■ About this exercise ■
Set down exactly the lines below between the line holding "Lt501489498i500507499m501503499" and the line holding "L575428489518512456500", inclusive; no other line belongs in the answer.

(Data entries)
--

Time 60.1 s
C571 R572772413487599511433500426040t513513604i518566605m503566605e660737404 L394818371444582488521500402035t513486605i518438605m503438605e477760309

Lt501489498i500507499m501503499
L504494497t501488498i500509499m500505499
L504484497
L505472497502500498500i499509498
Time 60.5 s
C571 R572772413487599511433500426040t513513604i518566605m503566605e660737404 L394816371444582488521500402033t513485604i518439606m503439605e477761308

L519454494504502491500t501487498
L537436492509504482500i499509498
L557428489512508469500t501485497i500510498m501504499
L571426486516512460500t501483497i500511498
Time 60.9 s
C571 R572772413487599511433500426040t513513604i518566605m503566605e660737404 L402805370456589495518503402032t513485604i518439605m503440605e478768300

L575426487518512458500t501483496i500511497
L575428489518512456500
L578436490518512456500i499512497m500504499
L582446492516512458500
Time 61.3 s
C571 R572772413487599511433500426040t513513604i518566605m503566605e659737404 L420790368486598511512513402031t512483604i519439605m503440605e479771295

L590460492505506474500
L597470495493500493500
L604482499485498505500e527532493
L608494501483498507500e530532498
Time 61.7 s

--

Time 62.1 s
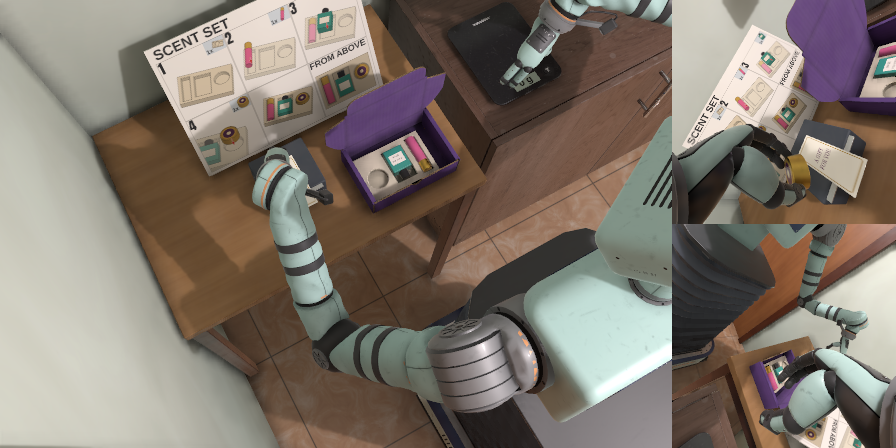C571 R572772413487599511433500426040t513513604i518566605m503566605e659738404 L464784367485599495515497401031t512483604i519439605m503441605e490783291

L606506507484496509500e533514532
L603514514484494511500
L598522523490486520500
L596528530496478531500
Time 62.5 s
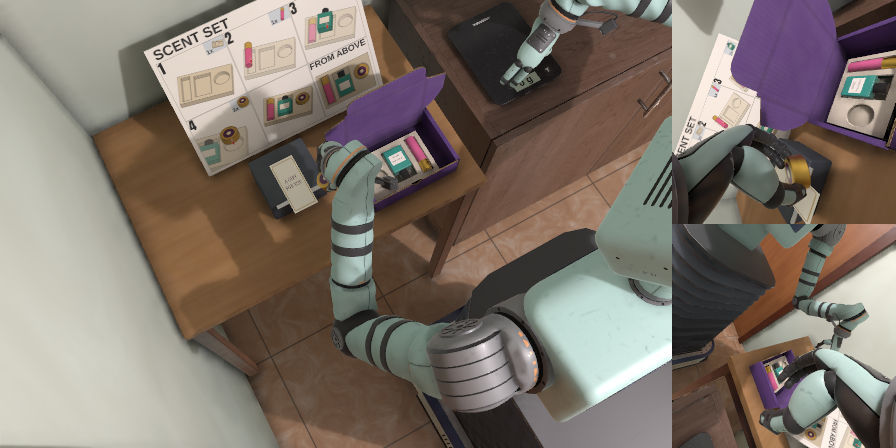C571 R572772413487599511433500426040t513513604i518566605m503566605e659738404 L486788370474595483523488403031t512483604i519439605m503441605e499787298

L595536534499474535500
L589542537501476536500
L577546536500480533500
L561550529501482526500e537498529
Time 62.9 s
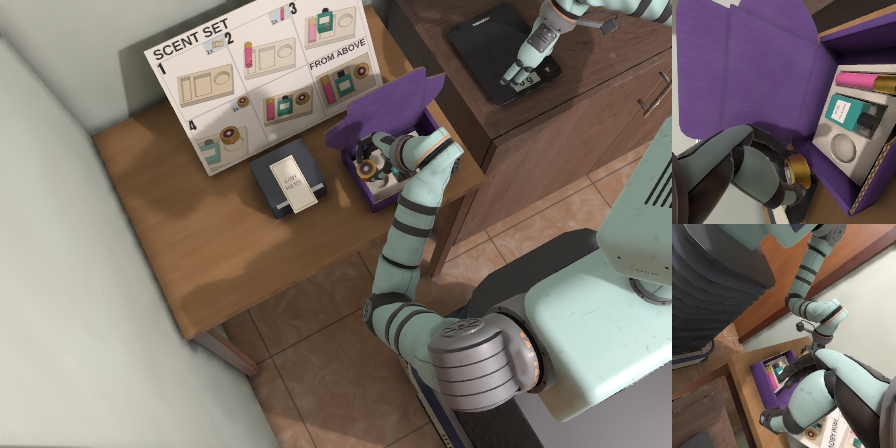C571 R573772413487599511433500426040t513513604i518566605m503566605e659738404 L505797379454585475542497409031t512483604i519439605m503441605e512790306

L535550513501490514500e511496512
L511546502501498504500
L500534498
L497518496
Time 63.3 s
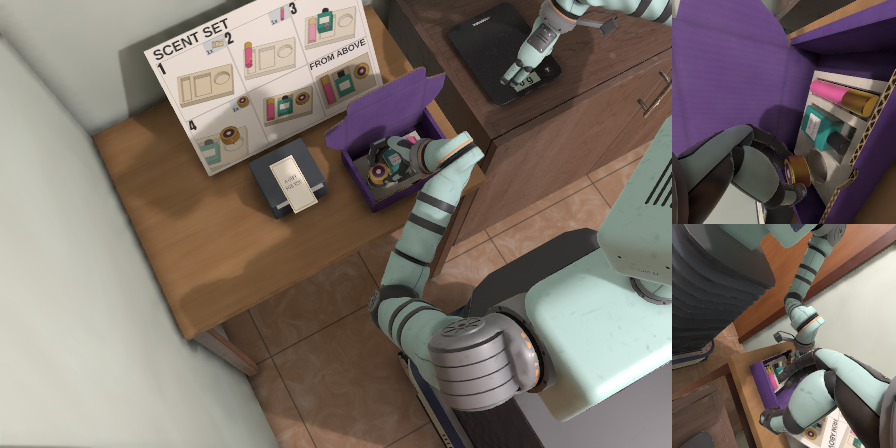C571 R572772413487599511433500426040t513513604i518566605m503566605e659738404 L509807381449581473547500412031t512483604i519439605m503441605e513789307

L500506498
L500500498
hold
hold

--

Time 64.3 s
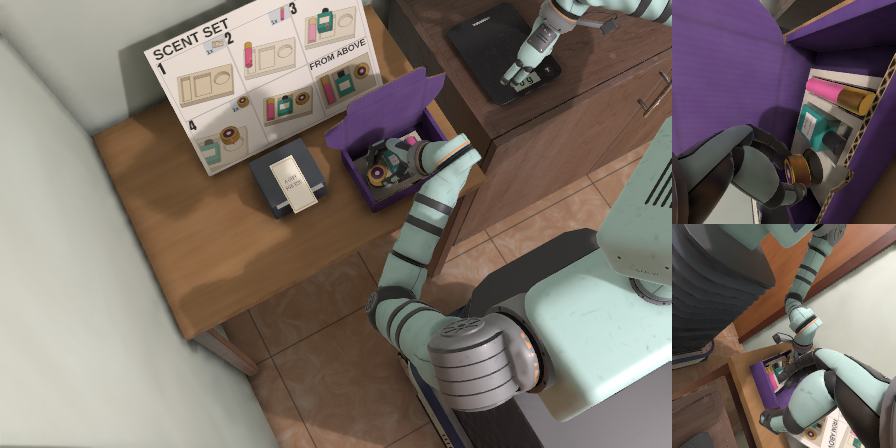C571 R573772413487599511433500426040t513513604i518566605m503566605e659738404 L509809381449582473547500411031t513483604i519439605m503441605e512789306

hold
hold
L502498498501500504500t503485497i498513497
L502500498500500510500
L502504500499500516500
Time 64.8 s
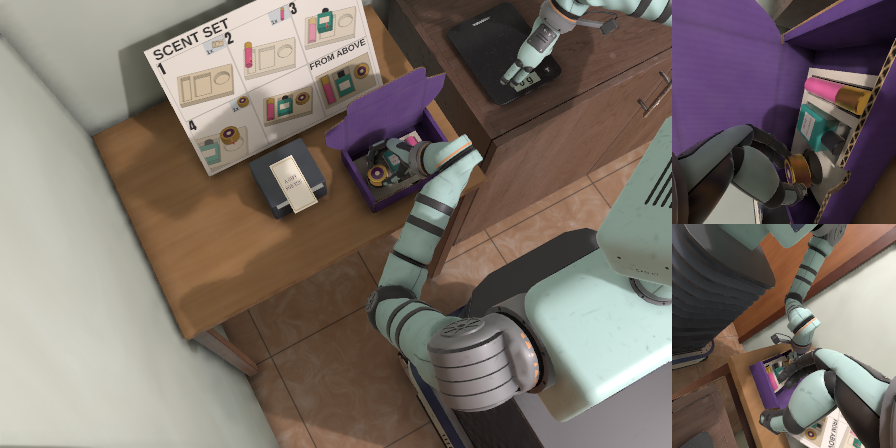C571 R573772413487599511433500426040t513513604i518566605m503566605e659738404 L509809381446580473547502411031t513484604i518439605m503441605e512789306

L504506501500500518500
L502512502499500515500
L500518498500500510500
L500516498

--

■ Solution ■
Lt501489498i500507499m501503499
L504494497t501488498i500509499m500505499
L504484497
L505472497502500498500i499509498
Time 60.5 s
C571 R572772413487599511433500426040t513513604i518566605m503566605e660737404 L394816371444582488521500402033t513485604i518439606m503439605e477761308

L519454494504502491500t501487498
L537436492509504482500i499509498
L557428489512508469500t501485497i500510498m501504499
L571426486516512460500t501483497i500511498
Time 60.9 s
C571 R572772413487599511433500426040t513513604i518566605m503566605e660737404 L402805370456589495518503402032t513485604i518439605m503440605e478768300

L575426487518512458500t501483496i500511497
L575428489518512456500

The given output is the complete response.